The primary model for human aggression is animal abuse. "They treat us like animals" we say to signify total disregard for the rights of others. As children we learn that animals can be exploited for human benefit. We quickly grasp the reason: they can't defend themselves. Might makes right is the foundation of our interspecies relations. Whether we see animals as prey, prisoners, sacrificial offerings, slaves, commodities, experimental subjects, toys, ornaments, or educational tools, our relentless drive to profit from animal suffering inspires the most debased human behaviors. Psychologically, our persecution of animals--the original scapegoats--sets the pattern for discrimination against any population deemed inferior or threatening. We always depict such groups as animal-like, therefore expendable.

Margaret Mead remarked that the worst thing that can happen to a child is for him to harm an animal and get away with it. Animal cruelty kills respect for life. When an entire society exploits animals on a massive scale, violence becomes an institution.

What has been called "the banality of evil" springs from the same phenomena: worship of aggression, scapegoating, the myth of biological superiority, and habituation to violence. The Nazis proved how easily mass murder crosses the species barrier. Some of the bids submitted by the German manufacturers who built Hitler's herding and killing facilities have been preserved. These bland documents are indistinguishable from contracts for livestock equipment.

Industrialized violence kills millions of animals every day. "Collateral damage" to our own species takes an additional toll.
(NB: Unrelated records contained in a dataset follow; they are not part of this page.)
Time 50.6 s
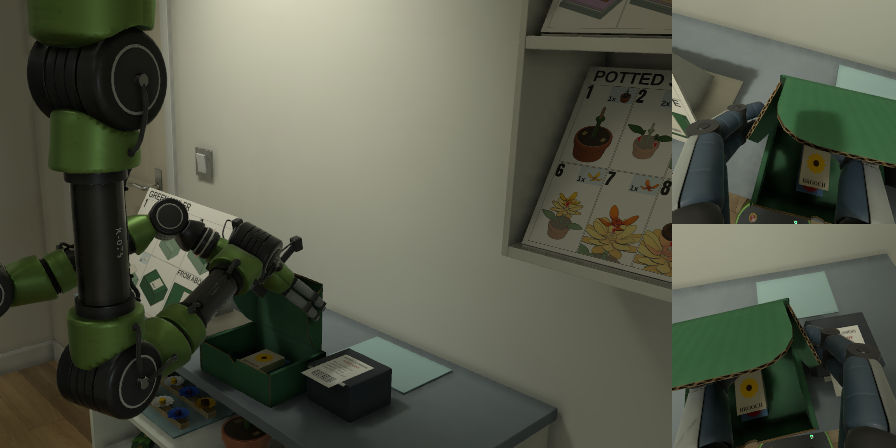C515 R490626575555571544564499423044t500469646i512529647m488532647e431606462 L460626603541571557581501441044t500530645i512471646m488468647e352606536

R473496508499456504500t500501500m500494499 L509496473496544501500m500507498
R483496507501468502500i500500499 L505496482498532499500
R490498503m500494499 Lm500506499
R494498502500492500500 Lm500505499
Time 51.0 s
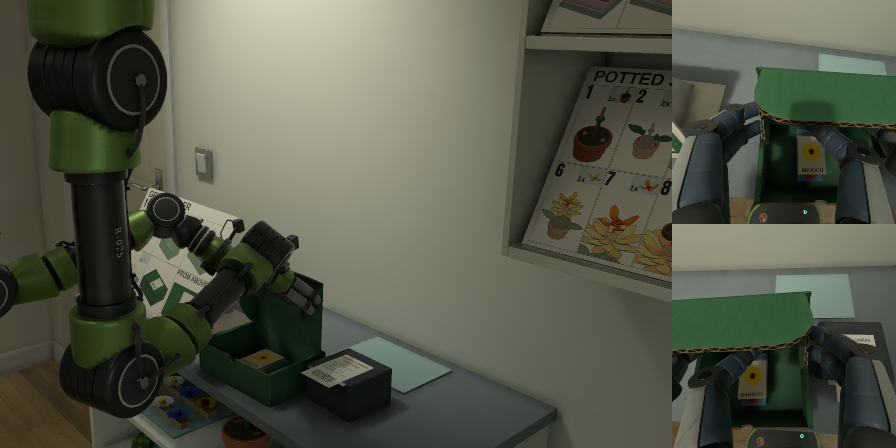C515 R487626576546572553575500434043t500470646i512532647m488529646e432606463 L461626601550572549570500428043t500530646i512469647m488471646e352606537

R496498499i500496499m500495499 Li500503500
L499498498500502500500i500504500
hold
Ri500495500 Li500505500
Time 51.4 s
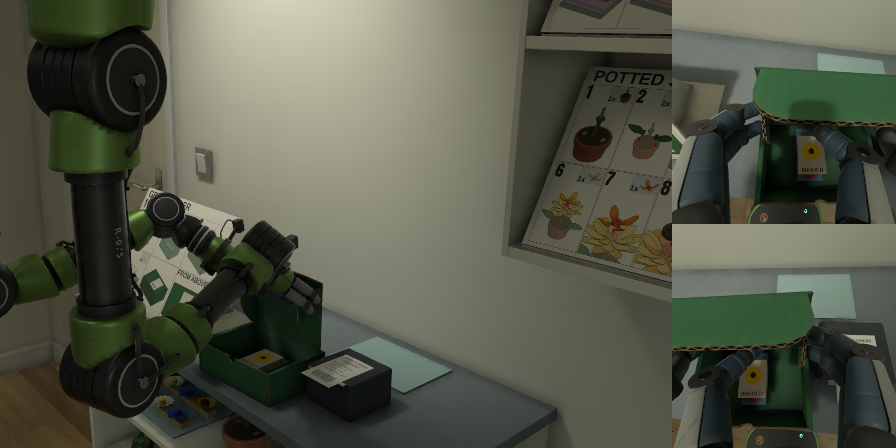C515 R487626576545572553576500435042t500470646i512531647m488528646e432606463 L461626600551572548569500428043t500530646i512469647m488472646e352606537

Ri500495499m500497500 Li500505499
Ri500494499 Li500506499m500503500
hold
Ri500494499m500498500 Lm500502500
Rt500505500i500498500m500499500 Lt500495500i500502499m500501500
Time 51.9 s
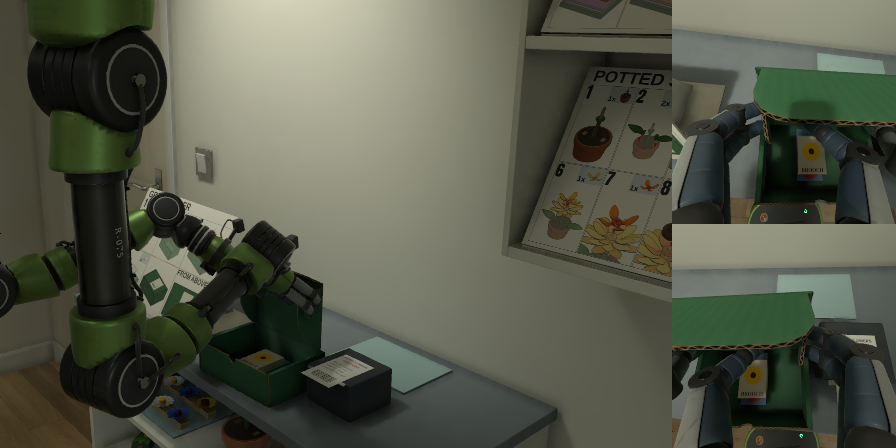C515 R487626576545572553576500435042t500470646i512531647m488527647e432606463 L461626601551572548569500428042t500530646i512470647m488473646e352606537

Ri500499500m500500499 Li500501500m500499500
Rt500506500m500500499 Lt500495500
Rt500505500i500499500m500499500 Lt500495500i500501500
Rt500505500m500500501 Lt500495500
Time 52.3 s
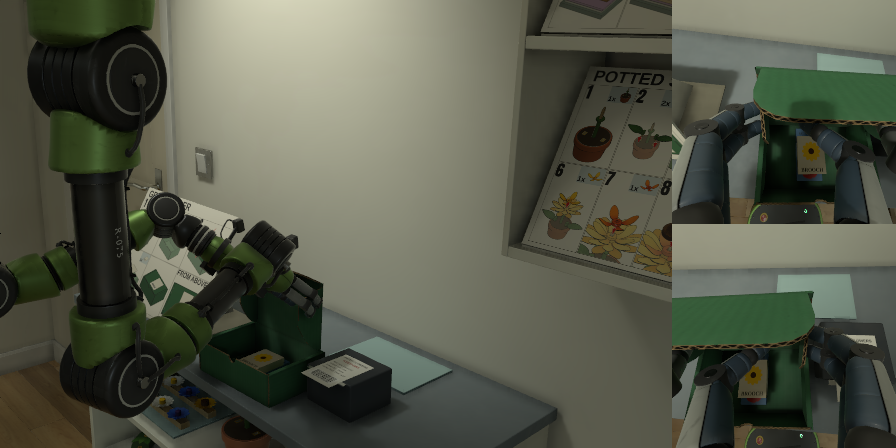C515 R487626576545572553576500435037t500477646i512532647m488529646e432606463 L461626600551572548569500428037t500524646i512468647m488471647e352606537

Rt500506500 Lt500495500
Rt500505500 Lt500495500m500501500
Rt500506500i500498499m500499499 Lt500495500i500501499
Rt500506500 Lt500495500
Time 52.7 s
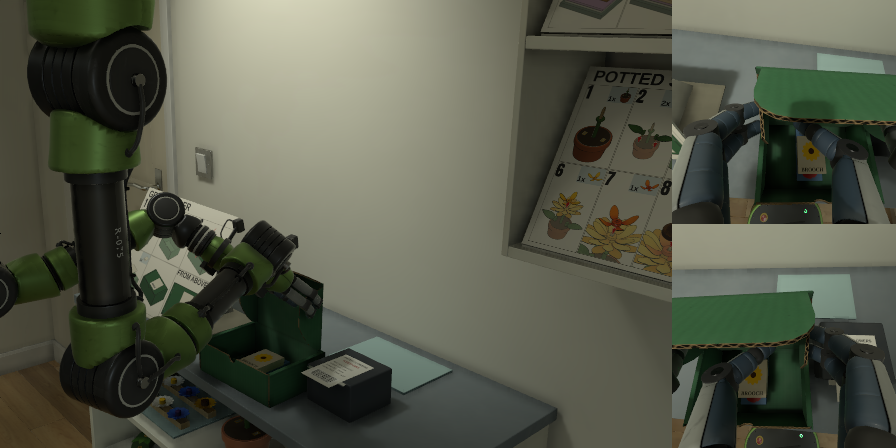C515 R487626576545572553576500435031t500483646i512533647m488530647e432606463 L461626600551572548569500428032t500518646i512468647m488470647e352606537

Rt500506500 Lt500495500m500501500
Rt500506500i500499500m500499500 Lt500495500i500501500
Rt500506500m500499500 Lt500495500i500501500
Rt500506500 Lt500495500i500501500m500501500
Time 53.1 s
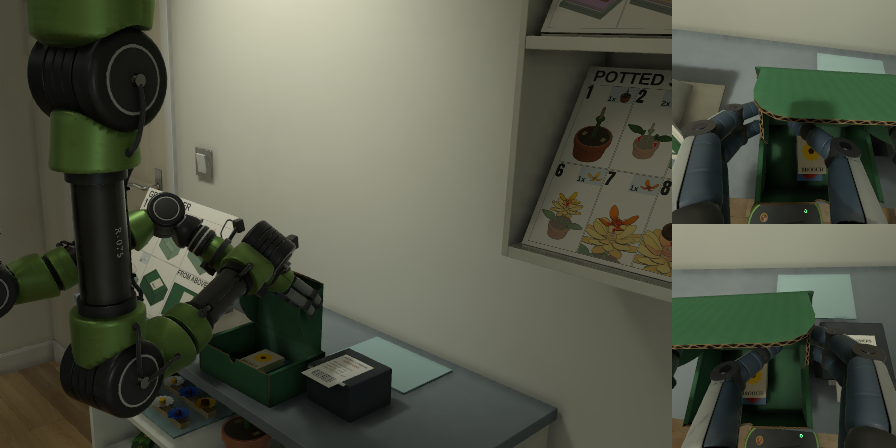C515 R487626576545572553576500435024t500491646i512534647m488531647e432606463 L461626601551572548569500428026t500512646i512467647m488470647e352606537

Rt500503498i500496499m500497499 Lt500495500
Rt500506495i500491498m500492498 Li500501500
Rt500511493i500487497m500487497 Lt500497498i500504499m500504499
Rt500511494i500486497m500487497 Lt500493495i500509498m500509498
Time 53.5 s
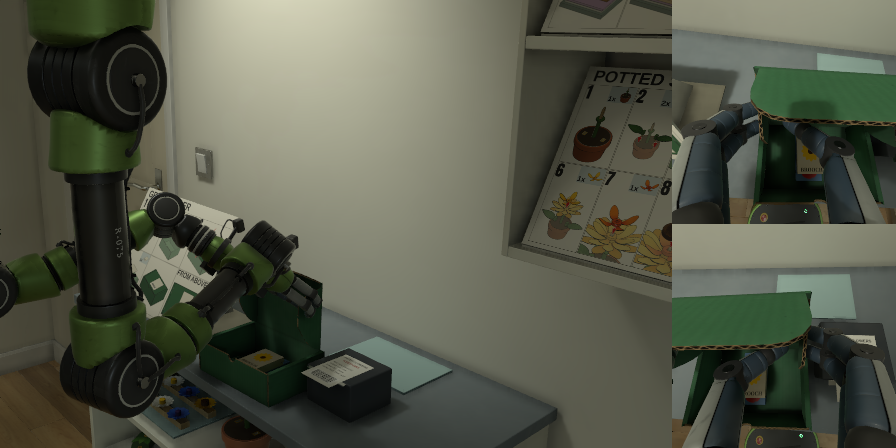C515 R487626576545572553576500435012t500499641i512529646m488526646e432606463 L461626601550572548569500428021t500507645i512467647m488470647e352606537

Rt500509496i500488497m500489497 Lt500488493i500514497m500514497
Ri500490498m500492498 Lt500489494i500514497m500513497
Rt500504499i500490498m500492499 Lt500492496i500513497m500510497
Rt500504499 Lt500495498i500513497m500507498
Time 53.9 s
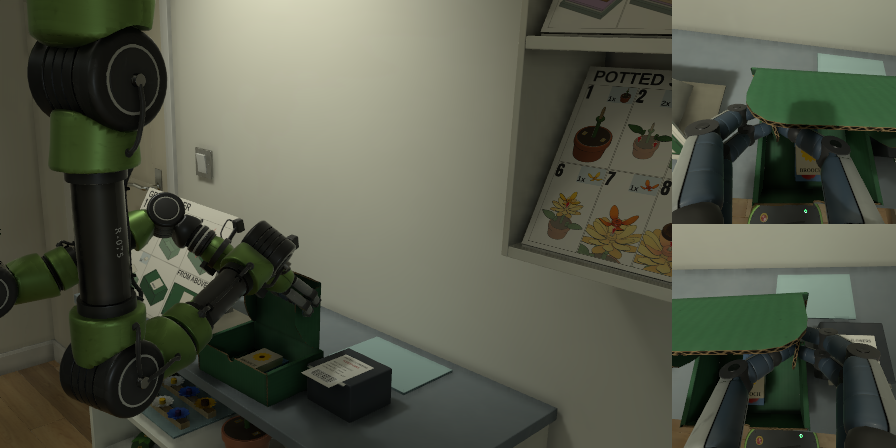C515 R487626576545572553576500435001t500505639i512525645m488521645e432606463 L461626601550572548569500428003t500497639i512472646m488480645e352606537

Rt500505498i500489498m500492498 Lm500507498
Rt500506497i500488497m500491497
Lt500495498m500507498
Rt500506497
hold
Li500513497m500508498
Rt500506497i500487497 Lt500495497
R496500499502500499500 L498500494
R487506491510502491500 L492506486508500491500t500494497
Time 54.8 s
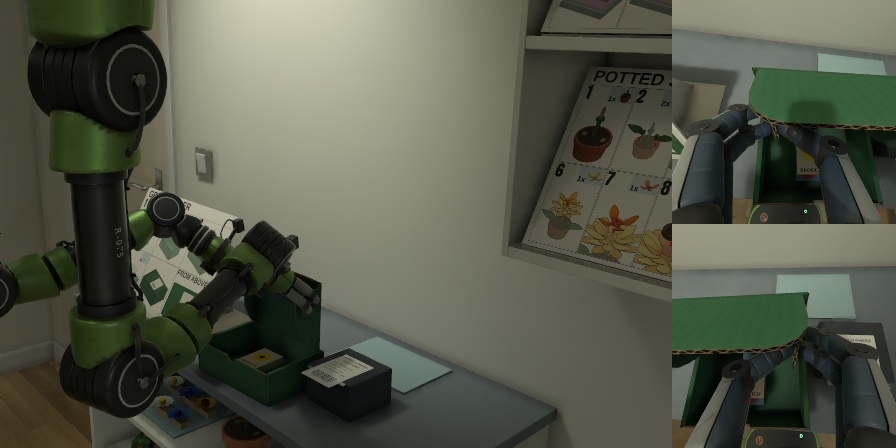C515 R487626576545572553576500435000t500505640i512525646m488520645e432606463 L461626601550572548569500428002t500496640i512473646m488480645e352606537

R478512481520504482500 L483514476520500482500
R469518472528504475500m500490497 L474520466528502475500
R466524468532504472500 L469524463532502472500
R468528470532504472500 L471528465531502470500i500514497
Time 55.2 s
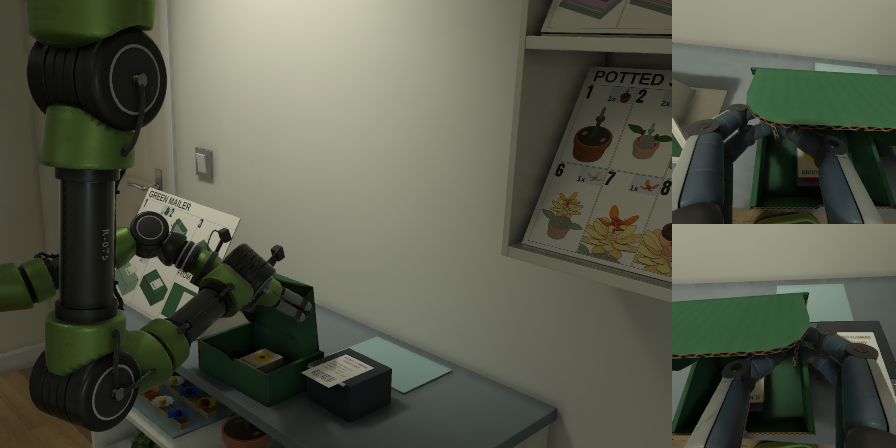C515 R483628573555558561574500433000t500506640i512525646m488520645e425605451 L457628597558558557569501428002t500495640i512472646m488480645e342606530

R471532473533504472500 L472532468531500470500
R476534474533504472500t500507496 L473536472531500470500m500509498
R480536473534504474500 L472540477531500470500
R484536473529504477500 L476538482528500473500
With a rapacity bordering on apocalyptic, we now spill more blood of man and beast than all other terrestrial species combined. The cult of aggression responsible for this war against life originated in the distant past as a cover-up for animal cruelty. It may be the most archaic superstition to survive antiquity. We are not carnivores by nature and there is nothing manly about abusing the defenseless. Those who prey on the vulnerable are cowards and cutthroats. Their pursuit of cruelty through the ages transformed violence into an institution and turned history into "a nightmare from which we are trying to awake."